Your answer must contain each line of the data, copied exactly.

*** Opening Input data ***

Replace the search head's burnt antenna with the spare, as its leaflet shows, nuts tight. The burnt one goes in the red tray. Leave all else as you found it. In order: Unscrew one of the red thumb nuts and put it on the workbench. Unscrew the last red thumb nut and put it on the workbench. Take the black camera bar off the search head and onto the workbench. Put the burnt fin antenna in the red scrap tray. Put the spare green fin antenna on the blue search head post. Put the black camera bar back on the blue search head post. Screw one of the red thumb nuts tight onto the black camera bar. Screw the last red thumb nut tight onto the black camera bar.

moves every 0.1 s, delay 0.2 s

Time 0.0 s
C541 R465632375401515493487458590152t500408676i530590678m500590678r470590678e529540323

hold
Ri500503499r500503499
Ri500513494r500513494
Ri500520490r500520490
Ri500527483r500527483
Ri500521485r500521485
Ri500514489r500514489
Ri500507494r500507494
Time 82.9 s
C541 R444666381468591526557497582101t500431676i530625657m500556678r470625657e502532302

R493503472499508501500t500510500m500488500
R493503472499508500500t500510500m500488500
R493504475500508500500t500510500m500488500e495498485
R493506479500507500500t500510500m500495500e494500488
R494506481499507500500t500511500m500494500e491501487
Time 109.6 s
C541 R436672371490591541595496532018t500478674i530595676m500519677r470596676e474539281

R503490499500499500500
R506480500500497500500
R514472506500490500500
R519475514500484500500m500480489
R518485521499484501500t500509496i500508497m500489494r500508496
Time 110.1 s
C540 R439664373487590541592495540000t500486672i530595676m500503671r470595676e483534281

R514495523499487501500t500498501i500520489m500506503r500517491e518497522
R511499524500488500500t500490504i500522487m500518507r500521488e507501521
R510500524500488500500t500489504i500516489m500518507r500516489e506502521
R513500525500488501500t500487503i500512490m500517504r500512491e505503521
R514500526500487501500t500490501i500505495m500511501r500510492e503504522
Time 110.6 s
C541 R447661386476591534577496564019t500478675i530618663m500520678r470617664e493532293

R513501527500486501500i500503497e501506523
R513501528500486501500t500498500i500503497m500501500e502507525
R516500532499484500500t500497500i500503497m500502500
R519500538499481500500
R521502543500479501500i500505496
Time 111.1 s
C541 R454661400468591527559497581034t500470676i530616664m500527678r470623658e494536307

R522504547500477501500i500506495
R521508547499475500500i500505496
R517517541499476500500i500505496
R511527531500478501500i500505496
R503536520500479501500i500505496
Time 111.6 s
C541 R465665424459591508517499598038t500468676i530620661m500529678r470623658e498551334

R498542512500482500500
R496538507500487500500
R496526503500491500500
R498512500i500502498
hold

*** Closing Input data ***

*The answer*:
Replace the search head's burnt antenna with the spare, as its leaflet shows, nuts tight. The burnt one goes in the red tray. Leave all else as you found it. In order: Unscrew one of the red thumb nuts and put it on the workbench. Unscrew the last red thumb nut and put it on the workbench. Take the black camera bar off the search head and onto the workbench. Put the burnt fin antenna in the red scrap tray. Put the spare green fin antenna on the blue search head post. Put the black camera bar back on the blue search head post. Screw one of the red thumb nuts tight onto the black camera bar. Screw the last red thumb nut tight onto the black camera bar.

moves every 0.1 s, delay 0.2 s

Time 0.0 s
C541 R465632375401515493487458590152t500408676i530590678m500590678r470590678e529540323

hold
Ri500503499r500503499
Ri500513494r500513494
Ri500520490r500520490
Ri500527483r500527483
Ri500521485r500521485
Ri500514489r500514489
Ri500507494r500507494
Time 82.9 s
C541 R444666381468591526557497582101t500431676i530625657m500556678r470625657e502532302

R493503472499508501500t500510500m500488500
R493503472499508500500t500510500m500488500
R493504475500508500500t500510500m500488500e495498485
R493506479500507500500t500510500m500495500e494500488
R494506481499507500500t500511500m500494500e491501487
Time 109.6 s
C541 R436672371490591541595496532018t500478674i530595676m500519677r470596676e474539281

R503490499500499500500
R506480500500497500500
R514472506500490500500
R519475514500484500500m500480489
R518485521499484501500t500509496i500508497m500489494r500508496
Time 110.1 s
C540 R439664373487590541592495540000t500486672i530595676m500503671r470595676e483534281

R514495523499487501500t500498501i500520489m500506503r500517491e518497522
R511499524500488500500t500490504i500522487m500518507r500521488e507501521
R510500524500488500500t500489504i500516489m500518507r500516489e506502521
R513500525500488501500t500487503i500512490m500517504r500512491e505503521
R514500526500487501500t500490501i500505495m500511501r500510492e503504522
Time 110.6 s
C541 R447661386476591534577496564019t500478675i530618663m500520678r470617664e493532293

R513501527500486501500i500503497e501506523
R513501528500486501500t500498500i500503497m500501500e502507525
R516500532499484500500t500497500i500503497m500502500
R519500538499481500500
R521502543500479501500i500505496
Time 111.1 s
C541 R454661400468591527559497581034t500470676i530616664m500527678r470623658e494536307

R522504547500477501500i500506495
R521508547499475500500i500505496
R517517541499476500500i500505496
R511527531500478501500i500505496
R503536520500479501500i500505496
Time 111.6 s
C541 R465665424459591508517499598038t500468676i530620661m500529678r470623658e498551334

R498542512500482500500
R496538507500487500500
R496526503500491500500
R498512500i500502498
hold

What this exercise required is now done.